Highest common factor (HCF) of 418, 364, 702, 328 is 2.

Highest Common Factor of 418,364,702,328 using Euclid's algorithm

Highest Common Factor of 418,364,702,328 is 2

Step 1: Since 418 > 364, we apply the division lemma to 418 and 364, to get

418 = 364 x 1 + 54

Step 2: Since the reminder 364 ≠ 0, we apply division lemma to 54 and 364, to get

364 = 54 x 6 + 40

Step 3: We consider the new divisor 54 and the new remainder 40, and apply the division lemma to get

54 = 40 x 1 + 14

We consider the new divisor 40 and the new remainder 14,and apply the division lemma to get

40 = 14 x 2 + 12

We consider the new divisor 14 and the new remainder 12,and apply the division lemma to get

14 = 12 x 1 + 2

We consider the new divisor 12 and the new remainder 2,and apply the division lemma to get

12 = 2 x 6 + 0

The remainder has now become zero, so our procedure stops. Since the divisor at this stage is 2, the HCF of 418 and 364 is 2

Notice that 2 = HCF(12,2) = HCF(14,12) = HCF(40,14) = HCF(54,40) = HCF(364,54) = HCF(418,364) .


We can take hcf of as 1st numbers and next number as another number to apply in Euclidean lemma

Step 1: Since 702 > 2, we apply the division lemma to 702 and 2, to get

702 = 2 x 351 + 0

The remainder has now become zero, so our procedure stops. Since the divisor at this stage is 2, the HCF of 2 and 702 is 2

Notice that 2 = HCF(702,2) .


We can take hcf of as 1st numbers and next number as another number to apply in Euclidean lemma

Step 1: Since 328 > 2, we apply the division lemma to 328 and 2, to get

328 = 2 x 164 + 0

The remainder has now become zero, so our procedure stops. Since the divisor at this stage is 2, the HCF of 2 and 328 is 2

Notice that 2 = HCF(328,2) .

HCF using Euclid's Algorithm Calculation Examples

Frequently Asked Questions on HCF of 418, 364, 702, 328 using Euclid's Algorithm

1. What is the Euclid division algorithm?
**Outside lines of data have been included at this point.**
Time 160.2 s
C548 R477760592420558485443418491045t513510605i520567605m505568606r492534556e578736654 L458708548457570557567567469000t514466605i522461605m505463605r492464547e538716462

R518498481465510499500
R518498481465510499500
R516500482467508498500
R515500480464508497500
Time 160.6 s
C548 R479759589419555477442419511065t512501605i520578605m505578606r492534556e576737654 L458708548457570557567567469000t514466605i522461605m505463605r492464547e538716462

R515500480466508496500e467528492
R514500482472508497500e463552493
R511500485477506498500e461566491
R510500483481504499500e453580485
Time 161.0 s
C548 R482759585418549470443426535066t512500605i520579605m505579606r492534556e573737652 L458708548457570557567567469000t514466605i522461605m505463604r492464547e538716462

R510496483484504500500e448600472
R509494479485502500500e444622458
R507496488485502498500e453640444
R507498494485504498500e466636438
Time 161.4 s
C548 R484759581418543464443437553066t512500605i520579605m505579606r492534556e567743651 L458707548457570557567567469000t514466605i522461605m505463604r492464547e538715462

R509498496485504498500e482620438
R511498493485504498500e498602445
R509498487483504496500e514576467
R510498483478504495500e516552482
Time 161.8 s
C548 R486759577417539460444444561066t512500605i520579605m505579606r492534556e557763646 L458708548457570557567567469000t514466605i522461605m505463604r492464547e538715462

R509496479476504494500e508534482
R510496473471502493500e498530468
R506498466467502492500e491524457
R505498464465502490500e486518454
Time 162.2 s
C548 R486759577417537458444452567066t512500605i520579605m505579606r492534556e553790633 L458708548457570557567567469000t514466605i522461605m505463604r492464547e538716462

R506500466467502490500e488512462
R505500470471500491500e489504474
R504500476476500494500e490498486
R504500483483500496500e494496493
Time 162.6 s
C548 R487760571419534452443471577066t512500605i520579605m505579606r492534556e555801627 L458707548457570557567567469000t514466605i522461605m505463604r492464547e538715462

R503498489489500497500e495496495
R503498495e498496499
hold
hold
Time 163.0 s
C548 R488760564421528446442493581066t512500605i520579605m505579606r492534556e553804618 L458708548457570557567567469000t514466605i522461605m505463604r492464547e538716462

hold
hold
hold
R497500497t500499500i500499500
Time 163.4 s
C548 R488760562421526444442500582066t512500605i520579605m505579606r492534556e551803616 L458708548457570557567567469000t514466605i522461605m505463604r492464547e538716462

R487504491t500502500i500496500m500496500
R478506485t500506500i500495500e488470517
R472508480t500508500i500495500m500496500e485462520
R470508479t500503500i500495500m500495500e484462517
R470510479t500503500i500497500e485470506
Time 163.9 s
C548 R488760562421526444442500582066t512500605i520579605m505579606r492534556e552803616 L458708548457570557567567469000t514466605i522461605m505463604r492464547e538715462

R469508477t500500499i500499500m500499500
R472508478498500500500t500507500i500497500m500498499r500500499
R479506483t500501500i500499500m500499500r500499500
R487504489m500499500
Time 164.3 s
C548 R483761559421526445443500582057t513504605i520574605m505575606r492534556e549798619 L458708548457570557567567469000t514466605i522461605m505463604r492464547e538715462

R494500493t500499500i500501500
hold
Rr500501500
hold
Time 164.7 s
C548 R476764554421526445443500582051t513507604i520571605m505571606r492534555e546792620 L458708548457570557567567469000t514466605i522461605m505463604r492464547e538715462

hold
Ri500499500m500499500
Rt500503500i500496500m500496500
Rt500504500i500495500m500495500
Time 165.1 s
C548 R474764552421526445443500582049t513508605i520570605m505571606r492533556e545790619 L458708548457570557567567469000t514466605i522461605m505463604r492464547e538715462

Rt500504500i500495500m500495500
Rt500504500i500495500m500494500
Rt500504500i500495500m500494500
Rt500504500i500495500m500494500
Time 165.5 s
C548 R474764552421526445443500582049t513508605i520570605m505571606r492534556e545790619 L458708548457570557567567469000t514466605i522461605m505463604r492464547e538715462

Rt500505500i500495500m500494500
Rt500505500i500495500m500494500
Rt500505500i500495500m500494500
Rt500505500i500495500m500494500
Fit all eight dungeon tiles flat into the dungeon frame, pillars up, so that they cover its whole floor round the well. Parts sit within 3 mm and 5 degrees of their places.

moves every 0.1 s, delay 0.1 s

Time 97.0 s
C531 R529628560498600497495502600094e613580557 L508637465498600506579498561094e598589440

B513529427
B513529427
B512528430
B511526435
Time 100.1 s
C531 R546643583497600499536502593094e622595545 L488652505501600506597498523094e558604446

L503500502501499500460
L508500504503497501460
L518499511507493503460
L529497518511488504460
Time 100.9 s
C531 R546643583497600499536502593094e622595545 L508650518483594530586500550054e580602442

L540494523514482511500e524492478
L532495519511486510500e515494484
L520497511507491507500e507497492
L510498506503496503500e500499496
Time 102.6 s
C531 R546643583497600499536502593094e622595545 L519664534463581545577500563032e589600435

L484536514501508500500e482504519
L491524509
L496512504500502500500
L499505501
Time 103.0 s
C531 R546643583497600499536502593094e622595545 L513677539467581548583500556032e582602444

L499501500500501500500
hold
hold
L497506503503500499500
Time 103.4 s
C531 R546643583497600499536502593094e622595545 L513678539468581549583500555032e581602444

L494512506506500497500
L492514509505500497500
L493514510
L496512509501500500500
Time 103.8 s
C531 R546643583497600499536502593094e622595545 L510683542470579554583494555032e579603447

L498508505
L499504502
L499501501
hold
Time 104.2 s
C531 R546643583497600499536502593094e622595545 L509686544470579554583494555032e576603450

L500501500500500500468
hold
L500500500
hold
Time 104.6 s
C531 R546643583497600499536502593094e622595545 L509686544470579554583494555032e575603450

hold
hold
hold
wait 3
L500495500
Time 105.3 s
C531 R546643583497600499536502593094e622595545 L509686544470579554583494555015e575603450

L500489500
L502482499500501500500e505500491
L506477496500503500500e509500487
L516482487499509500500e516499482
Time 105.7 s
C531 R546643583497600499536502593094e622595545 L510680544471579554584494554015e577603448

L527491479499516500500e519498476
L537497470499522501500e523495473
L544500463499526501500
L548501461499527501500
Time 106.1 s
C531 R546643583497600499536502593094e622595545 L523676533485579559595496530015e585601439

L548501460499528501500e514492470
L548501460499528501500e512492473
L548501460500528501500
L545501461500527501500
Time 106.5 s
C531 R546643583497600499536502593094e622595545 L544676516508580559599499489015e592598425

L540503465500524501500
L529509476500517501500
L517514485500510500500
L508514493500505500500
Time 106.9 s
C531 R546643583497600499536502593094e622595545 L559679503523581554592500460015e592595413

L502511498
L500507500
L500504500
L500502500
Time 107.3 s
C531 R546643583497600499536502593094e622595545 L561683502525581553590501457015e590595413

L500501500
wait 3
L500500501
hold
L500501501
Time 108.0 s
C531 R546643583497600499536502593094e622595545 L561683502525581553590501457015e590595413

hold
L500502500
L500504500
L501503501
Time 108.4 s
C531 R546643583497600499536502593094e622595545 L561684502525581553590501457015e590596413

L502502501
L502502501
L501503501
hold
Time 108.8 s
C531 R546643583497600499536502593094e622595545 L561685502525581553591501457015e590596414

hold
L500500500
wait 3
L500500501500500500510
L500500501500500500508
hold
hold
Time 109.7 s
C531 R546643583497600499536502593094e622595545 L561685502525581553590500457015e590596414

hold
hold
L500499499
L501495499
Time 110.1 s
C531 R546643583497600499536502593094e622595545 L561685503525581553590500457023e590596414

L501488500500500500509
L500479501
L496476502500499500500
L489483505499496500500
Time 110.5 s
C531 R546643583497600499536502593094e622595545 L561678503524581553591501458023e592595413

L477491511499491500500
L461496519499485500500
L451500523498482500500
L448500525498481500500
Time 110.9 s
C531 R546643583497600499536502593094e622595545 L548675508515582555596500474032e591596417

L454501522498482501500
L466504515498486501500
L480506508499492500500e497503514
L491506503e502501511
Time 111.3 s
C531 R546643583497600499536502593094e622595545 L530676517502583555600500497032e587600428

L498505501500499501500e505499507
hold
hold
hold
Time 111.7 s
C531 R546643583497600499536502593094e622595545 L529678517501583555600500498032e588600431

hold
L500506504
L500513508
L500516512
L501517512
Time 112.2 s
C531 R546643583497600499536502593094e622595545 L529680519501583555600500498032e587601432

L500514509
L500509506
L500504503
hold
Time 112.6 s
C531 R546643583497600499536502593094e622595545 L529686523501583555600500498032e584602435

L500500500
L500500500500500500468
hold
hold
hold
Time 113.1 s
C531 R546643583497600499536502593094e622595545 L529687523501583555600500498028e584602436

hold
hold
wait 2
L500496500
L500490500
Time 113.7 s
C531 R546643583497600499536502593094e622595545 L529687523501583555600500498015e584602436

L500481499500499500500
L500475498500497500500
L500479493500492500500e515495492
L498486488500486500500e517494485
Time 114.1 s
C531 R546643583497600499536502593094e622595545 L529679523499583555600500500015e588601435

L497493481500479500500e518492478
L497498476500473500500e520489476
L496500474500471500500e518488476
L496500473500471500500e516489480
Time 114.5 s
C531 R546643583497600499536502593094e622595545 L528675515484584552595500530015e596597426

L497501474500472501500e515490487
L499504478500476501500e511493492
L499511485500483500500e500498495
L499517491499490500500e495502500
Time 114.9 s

Answer: Euclid's Division Algorithm is a technique to compute the Highest Common Factor (HCF) of given positive integers.

2. what is the HCF of 418, 364, 702, 328?

Answer: HCF of 418, 364, 702, 328 is 2 the largest number that divides all the numbers leaving a remainder zero.

3. How to find HCF of 418, 364, 702, 328 using Euclid's Algorithm?

Answer: For arbitrary numbers 418, 364, 702, 328 apply Euclid’s Division Lemma in succession until you obtain a remainder zero. HCF is the remainder in the last but one step.